The last step is not needed in our example case here as the ranking by shares follows the defined order of the cut qualities. However, in most other cases you likely have to sort your categories on your own.
Create a Basic Bar Chart
Now, I can easily pass the summarized data set to ggplot()
and create a simple horizontal bar graph:
diamonds |>
summarize(prop = n() / nrow(diamonds), .by = cut) |>
mutate(cut = forcats::fct_reorder(cut, prop)) |>
ggplot(aes(prop, cut)) +
geom_col()
Alternatively, you can transform the complete data set on the fly instead of calculating shares first:
ggplot(diamonds, aes(y = cut, x = after_stat(count / sum(count)))) +
geom_bar()
geom_bar()
and after_stat()
.
Style the Visualization
If you know me a bit, you know that before moving on I have to modify the theme and fix the grid lines (read: remove them all together in this case).
Also, I am modifying the x axis range and labels. Instead of showing proportions, I decide to show percentages (0-100). Also, to follow good practice I am adding the percentage label to the axis using label_percent()
from the {scales}
package. I am also removing the padding on the left and right of the bars and adjust the limits so that the 40% label is shown as well.

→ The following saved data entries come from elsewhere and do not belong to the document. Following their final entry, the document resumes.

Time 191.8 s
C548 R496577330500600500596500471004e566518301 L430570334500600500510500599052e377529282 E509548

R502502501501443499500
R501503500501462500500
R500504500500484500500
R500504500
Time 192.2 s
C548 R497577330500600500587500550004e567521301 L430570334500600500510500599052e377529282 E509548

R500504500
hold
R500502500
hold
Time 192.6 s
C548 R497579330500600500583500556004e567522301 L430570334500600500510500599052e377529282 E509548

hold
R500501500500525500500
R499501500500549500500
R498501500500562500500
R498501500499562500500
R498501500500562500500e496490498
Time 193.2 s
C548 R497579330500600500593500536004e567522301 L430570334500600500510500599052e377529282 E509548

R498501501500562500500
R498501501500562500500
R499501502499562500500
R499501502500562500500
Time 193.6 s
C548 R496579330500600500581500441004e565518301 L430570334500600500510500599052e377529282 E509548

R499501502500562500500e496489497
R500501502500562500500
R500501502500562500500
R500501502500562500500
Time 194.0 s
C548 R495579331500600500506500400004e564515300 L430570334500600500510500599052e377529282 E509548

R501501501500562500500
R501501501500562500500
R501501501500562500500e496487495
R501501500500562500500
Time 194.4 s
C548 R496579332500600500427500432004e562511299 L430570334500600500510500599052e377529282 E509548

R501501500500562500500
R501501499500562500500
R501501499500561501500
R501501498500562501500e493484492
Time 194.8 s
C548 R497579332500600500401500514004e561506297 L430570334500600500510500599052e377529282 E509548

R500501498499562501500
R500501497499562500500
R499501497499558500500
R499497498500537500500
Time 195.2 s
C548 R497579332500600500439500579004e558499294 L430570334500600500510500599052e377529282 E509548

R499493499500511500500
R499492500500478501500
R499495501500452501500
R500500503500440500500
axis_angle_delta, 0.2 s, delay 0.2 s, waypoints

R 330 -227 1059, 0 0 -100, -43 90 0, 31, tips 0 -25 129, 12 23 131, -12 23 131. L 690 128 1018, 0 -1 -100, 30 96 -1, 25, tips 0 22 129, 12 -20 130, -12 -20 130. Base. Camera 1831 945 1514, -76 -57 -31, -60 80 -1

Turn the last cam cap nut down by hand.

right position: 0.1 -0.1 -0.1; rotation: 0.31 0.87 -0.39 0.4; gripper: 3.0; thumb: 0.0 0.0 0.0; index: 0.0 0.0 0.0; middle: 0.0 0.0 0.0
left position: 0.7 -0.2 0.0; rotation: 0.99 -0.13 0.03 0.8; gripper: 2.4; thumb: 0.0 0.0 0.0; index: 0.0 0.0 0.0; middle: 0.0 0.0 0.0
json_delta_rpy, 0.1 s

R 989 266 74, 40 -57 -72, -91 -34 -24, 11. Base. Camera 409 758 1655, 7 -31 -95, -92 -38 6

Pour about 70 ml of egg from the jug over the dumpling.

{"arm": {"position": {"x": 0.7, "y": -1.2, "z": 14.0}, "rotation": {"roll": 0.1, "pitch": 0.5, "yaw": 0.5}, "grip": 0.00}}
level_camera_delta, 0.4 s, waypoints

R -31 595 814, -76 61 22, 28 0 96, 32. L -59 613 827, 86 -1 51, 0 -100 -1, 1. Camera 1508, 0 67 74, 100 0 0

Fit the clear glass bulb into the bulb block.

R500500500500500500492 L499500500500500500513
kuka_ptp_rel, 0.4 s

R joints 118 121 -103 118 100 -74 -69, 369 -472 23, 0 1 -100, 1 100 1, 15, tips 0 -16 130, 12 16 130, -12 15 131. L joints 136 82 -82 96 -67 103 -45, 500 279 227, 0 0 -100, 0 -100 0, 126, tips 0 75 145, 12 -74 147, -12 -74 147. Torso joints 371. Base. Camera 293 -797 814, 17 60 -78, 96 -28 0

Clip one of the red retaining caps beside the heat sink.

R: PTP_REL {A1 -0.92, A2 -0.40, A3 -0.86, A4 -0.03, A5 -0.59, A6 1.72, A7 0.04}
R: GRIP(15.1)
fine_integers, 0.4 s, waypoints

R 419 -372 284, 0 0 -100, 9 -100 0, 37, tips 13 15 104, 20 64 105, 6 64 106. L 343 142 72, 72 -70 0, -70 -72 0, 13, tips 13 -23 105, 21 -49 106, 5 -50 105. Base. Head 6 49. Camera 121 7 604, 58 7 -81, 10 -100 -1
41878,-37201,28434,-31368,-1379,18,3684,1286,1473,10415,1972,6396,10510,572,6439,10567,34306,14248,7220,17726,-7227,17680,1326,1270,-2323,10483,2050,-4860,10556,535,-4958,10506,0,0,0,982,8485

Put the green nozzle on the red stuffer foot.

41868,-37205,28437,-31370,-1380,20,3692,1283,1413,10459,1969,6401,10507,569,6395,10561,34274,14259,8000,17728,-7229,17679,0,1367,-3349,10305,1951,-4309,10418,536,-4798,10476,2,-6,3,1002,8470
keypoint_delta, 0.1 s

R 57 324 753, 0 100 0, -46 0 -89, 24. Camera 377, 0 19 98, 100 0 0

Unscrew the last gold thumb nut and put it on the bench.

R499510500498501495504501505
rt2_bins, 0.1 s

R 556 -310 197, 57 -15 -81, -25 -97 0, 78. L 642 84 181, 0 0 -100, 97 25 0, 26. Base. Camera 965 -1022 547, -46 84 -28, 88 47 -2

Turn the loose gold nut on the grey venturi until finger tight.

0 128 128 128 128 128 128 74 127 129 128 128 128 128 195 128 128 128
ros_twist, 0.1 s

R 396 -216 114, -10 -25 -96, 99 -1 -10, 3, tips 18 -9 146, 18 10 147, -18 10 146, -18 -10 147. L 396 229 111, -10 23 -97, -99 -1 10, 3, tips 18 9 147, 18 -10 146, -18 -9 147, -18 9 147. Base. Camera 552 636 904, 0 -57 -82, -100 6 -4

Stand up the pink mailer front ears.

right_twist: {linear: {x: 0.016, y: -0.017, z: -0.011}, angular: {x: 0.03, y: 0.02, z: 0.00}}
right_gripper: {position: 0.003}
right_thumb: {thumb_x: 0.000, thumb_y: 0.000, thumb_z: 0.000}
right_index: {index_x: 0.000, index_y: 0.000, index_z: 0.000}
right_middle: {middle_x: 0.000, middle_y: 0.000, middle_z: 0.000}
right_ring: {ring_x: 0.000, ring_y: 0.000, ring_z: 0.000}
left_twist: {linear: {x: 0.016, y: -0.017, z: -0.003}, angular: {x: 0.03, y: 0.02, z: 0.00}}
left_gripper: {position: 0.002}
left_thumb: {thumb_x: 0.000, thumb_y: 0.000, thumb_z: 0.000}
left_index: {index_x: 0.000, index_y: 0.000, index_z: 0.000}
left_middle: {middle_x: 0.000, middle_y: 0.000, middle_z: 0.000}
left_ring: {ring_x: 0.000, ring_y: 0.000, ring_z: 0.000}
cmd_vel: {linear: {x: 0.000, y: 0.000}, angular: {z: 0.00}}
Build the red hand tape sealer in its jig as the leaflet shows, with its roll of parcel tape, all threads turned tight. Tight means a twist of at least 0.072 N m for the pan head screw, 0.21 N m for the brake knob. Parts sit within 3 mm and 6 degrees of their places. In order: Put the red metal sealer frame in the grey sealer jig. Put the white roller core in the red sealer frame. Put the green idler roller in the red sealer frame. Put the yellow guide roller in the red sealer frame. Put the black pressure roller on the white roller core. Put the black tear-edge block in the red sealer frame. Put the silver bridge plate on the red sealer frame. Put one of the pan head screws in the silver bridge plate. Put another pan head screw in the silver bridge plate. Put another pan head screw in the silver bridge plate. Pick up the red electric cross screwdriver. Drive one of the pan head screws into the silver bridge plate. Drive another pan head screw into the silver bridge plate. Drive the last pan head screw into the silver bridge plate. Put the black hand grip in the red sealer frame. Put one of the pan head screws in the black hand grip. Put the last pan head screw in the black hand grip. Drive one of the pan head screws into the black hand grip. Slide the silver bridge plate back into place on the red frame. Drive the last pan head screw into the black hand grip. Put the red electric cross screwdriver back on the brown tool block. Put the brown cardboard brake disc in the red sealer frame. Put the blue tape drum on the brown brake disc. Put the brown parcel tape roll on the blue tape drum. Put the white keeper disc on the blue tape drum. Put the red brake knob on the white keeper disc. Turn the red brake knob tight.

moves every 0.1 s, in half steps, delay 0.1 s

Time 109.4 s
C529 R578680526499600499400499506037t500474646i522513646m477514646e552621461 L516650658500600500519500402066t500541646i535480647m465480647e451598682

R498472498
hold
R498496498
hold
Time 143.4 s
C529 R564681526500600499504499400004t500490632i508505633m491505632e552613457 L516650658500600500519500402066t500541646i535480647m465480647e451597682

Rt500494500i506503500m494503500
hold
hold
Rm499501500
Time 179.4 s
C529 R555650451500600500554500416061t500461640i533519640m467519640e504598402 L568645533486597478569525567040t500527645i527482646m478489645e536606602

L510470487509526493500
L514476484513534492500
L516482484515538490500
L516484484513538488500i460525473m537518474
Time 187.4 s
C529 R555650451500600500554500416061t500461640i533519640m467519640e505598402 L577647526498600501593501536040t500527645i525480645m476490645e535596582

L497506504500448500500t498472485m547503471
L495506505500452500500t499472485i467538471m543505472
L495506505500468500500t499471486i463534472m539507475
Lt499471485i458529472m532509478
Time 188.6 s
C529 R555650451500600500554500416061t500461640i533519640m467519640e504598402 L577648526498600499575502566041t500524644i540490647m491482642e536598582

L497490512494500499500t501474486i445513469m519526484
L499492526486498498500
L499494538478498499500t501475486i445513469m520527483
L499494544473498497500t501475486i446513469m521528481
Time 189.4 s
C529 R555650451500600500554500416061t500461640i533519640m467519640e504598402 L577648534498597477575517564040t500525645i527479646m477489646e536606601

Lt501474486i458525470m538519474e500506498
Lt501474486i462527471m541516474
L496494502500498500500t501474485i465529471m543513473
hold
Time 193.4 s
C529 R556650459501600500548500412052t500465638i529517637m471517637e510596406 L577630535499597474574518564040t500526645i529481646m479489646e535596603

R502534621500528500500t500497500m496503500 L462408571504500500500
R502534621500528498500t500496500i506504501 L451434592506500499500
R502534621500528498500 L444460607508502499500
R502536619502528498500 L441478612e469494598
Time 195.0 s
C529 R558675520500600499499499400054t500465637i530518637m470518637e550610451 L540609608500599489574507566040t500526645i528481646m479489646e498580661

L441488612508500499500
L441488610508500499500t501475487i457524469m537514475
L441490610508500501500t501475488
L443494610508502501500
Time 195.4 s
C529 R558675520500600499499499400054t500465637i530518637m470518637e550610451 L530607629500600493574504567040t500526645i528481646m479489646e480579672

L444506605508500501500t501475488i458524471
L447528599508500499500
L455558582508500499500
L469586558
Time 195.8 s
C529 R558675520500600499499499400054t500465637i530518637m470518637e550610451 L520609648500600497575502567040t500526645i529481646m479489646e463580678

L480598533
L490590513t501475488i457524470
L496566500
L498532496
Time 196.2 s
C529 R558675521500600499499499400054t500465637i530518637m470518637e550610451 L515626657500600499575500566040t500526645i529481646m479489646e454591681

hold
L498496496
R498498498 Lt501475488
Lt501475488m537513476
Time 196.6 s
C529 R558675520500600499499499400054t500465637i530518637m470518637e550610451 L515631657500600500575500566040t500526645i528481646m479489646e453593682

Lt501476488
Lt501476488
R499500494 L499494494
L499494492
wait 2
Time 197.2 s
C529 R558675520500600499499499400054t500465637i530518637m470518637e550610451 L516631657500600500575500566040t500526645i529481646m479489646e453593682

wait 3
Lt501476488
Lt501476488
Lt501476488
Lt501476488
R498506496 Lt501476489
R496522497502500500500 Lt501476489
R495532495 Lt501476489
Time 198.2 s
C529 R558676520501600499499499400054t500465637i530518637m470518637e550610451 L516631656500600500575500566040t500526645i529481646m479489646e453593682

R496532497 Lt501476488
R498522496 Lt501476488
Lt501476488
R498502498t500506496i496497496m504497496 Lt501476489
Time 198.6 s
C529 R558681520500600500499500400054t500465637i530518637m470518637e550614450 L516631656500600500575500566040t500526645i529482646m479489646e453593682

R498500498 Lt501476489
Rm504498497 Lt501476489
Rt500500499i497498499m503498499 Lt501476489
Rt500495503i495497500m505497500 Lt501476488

theme_set(theme_minimal(base_family = "Spline Sans"))
theme_update(
panel.grid.minor = element_blank(),
panel.grid.major = element_blank(),
axis.line.x = element_line(color = "grey80", linewidth = .4),
axis.ticks.x = element_line(color = "grey80", linewidth = .4),
axis.title.y = element_blank(),
plot.margin = margin(10, 15, 10, 15)
)
diamonds |>
summarize(prop = n() / nrow(diamonds), .by = cut) |>
mutate(cut = forcats::fct_reorder(cut, prop)) |>
ggplot(aes(prop, cut)) +
geom_col() +
scale_x_continuous(
expand = c(0, 0), limits = c(0, .4),
labels = scales::label_percent(),
name = "Proportion"
)
Place Category Labels on the Top
The approach I take to now to move the labels to the top of the bars is: faceting!
There are multiple options including placing the labels with geom_text and shifting them upwards. But by far the fastest way (and also likely the one that breaks last when the number of bars changes) is using the facet functionality of {ggplot2}
.
diamonds |>
summarize(prop = n() / nrow(diamonds), .by = cut) |>
mutate(cut = forcats::fct_reorder(cut, prop)) |>
ggplot(aes(prop, cut)) +
geom_col() +
facet_wrap(~ cut) +
scale_x_continuous(
expand = c(0, 0), limits = c(0, .4),
labels = scales::label_percent(),
)
It doesn’t work “out of the box”, however. But that’s a quick fix if you know about the ncol
and the scales
arguments in the facet_wrap()
function! The trick is that we force all small multiples in a single column (so that bars share a common baseline again) by setting ncol = 1
. By default, the axis ranges are kept constant across small multiples. By setting scales = "free_y"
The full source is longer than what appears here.